И Геннадий разжал пальцы обеих рук, которыми сжимал глотки обоих воров. Hет, не христианин заговорил в нем, потому что к тем, кто посягнул на святыню, у Геннадия не могло быть снисхождения. Он вдруг подумал о том, что никто не поможет ему в ближайшее время отремонтировать хотя бы пол в алтаре, а деньги на самом деле так пригодились бы теперь. Догадываясь, что ремонтом храма он совершит дело богоугодное, Геннадий сказал:
– Клянитесь Господом Богом, что никогда больше не посягнете на церковное имущество под страхом вечной казни после смерти. Повторяйте!

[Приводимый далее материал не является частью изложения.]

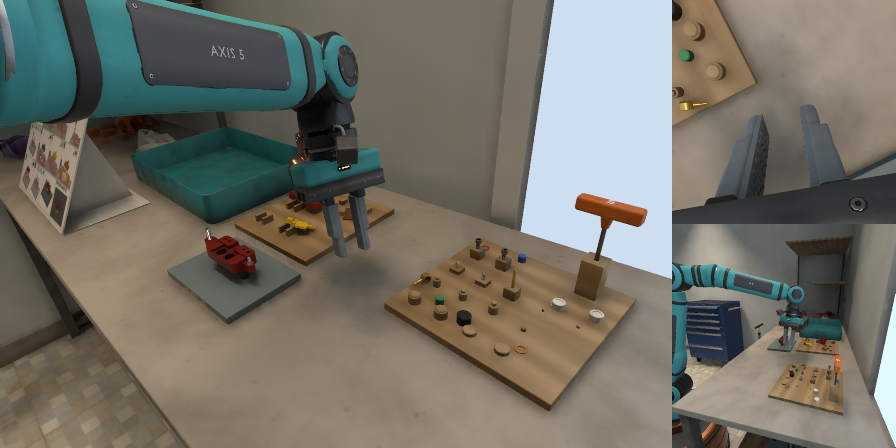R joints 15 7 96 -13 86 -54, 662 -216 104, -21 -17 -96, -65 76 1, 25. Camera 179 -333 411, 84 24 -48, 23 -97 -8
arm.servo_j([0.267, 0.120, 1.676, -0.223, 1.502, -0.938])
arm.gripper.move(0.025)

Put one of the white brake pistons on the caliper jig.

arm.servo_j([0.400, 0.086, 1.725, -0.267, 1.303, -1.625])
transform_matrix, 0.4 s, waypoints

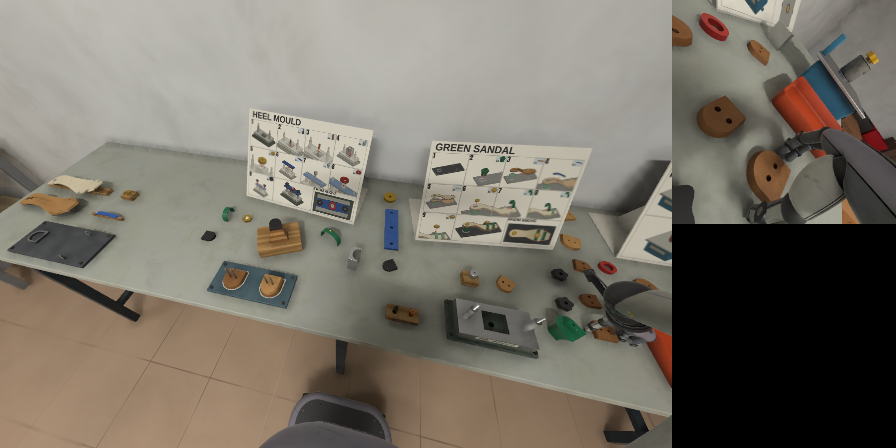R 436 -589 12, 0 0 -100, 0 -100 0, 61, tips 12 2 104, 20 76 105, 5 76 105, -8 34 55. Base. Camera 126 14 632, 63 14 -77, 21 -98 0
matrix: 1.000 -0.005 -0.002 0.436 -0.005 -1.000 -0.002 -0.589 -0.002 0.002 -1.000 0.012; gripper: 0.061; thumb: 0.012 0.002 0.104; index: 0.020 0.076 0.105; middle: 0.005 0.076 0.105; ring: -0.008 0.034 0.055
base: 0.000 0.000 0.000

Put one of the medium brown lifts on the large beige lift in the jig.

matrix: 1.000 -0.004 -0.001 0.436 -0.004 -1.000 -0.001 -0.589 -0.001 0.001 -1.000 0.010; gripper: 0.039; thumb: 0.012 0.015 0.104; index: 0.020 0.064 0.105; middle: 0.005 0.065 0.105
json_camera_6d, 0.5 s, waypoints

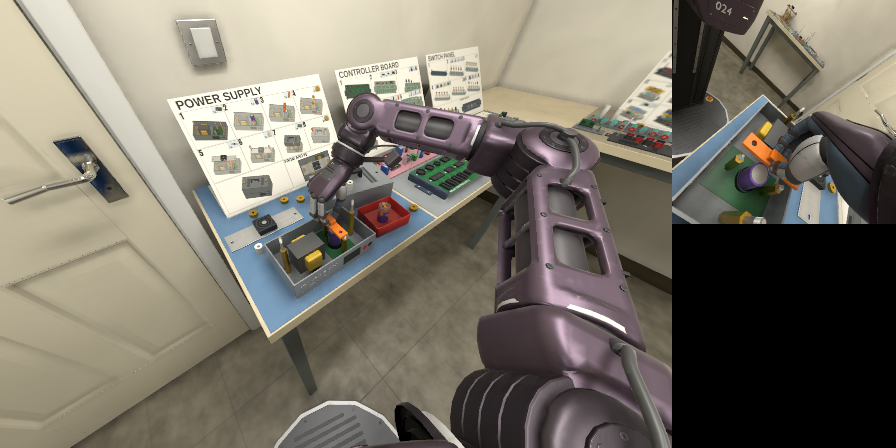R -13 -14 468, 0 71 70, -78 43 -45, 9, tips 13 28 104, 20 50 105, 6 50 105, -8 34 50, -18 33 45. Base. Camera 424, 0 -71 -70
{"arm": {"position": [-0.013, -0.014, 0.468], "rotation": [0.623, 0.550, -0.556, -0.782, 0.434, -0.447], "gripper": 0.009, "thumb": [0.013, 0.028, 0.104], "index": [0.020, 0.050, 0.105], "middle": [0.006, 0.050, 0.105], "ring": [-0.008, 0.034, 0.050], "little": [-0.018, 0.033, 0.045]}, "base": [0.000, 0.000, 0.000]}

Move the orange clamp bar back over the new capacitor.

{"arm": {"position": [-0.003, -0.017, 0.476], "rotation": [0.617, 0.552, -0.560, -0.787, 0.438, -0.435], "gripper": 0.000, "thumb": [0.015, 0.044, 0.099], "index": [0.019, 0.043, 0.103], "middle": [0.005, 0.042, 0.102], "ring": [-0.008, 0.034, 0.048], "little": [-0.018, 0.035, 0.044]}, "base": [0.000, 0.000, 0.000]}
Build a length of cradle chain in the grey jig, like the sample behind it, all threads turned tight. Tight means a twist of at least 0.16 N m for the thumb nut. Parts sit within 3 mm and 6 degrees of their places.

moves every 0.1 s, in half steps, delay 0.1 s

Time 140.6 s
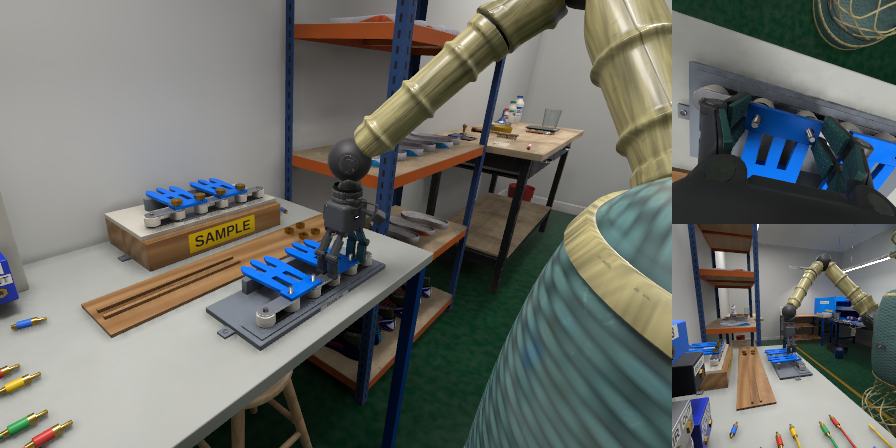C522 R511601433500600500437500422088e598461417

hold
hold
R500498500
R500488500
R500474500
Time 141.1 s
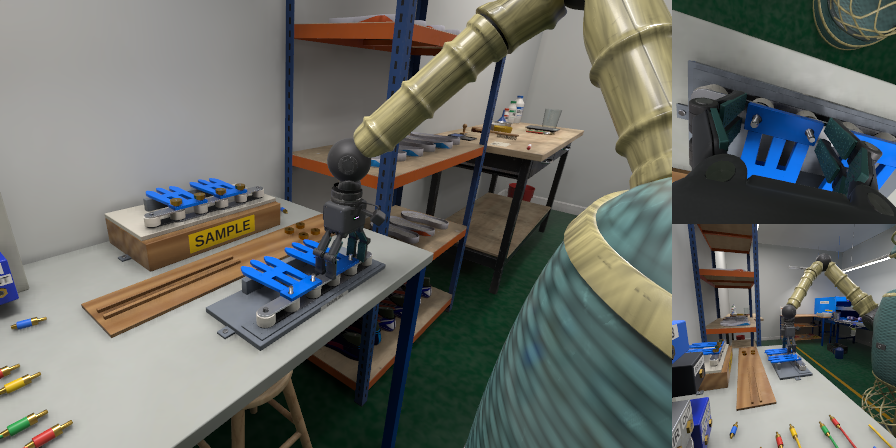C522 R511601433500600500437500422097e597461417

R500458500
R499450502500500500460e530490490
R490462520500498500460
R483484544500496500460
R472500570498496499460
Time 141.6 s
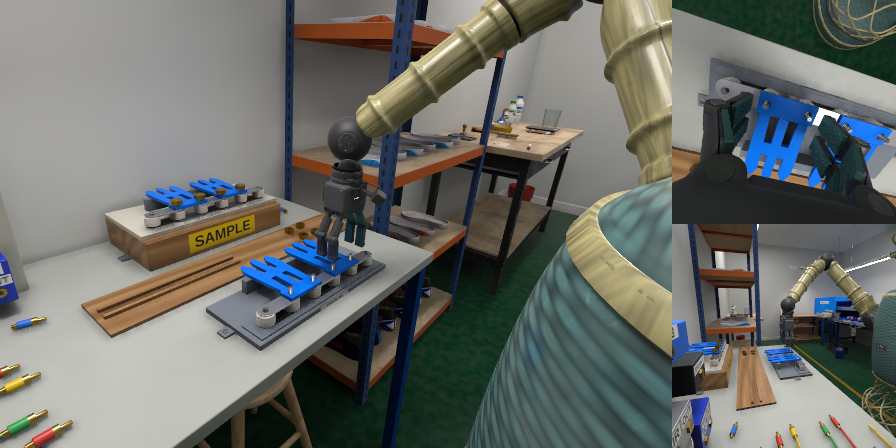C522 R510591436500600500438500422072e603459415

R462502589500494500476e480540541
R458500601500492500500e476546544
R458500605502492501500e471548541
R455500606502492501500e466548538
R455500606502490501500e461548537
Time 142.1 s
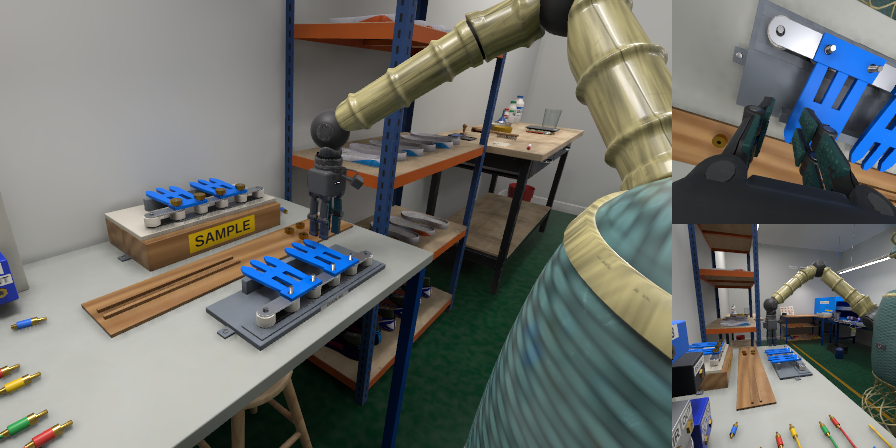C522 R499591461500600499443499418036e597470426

Флажолет и Смычок вразнобой, заикаясь и забывая слова, принялись произносить клятву, а когда обет был дан, Геннадий сказал:
– А теперь давайте ваше золото и доллары! И знайте, что они пойдут на ремонт храма, оскверненного вами!

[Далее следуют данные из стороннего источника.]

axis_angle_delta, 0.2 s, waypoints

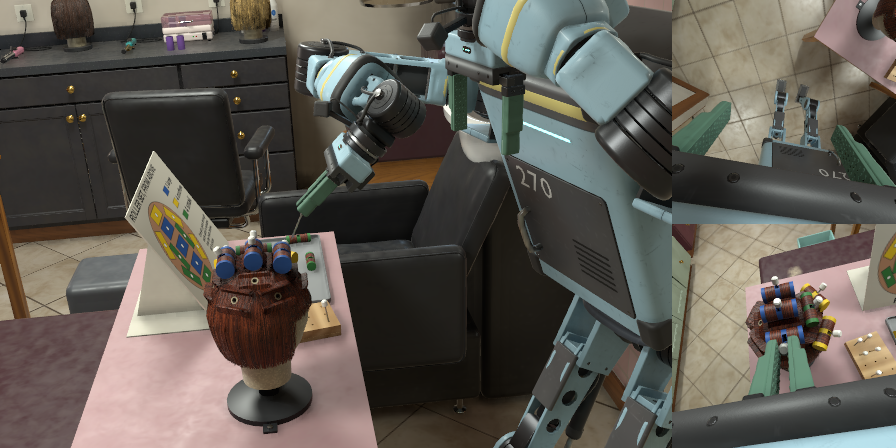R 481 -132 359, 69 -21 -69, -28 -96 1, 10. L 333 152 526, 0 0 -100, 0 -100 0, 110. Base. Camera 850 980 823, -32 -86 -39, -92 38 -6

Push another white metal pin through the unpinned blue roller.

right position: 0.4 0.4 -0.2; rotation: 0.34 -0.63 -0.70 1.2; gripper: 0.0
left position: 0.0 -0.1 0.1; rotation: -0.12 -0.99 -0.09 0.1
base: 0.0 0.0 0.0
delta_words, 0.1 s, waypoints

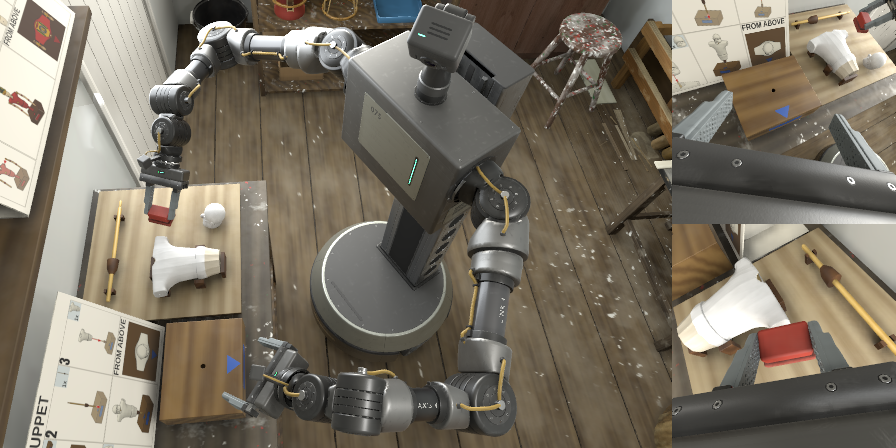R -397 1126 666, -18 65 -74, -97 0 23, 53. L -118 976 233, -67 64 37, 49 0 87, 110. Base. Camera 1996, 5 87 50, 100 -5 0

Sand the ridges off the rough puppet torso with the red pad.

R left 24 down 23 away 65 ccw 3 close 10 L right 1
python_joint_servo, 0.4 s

Флажолет, скрепя сердце, разрывающееся от жалости к теряемым рыжикам и баксам, дрожащими руками вынул из одного кармана куртки мешок с золотыми побрякушками, где лежал и перстень, найденный в холщовом мешке, забытом в пещере, а из другого - бумажник с валютой.
– Оставьте хоть немного... на хлеб...
– проканючил Флажолет, подавая свои "богатства" Геннадию, и священник, помятуя о христианском снисхождении, пихнул Флажолету в руки какую-то купюру не глядя, выхваченную из "лапатника" осквернителя храмов.
Подняв воров за шиворот, Геннадий подвел обоих к дверям церкви, запертым на засов, отворил их, а потом, пресильно толкнув Флажолета и Смыка, даровал им волю, которую они обрели, кубарем скатившись с церковной паперти. Впрочем, они тому были несказанно рады.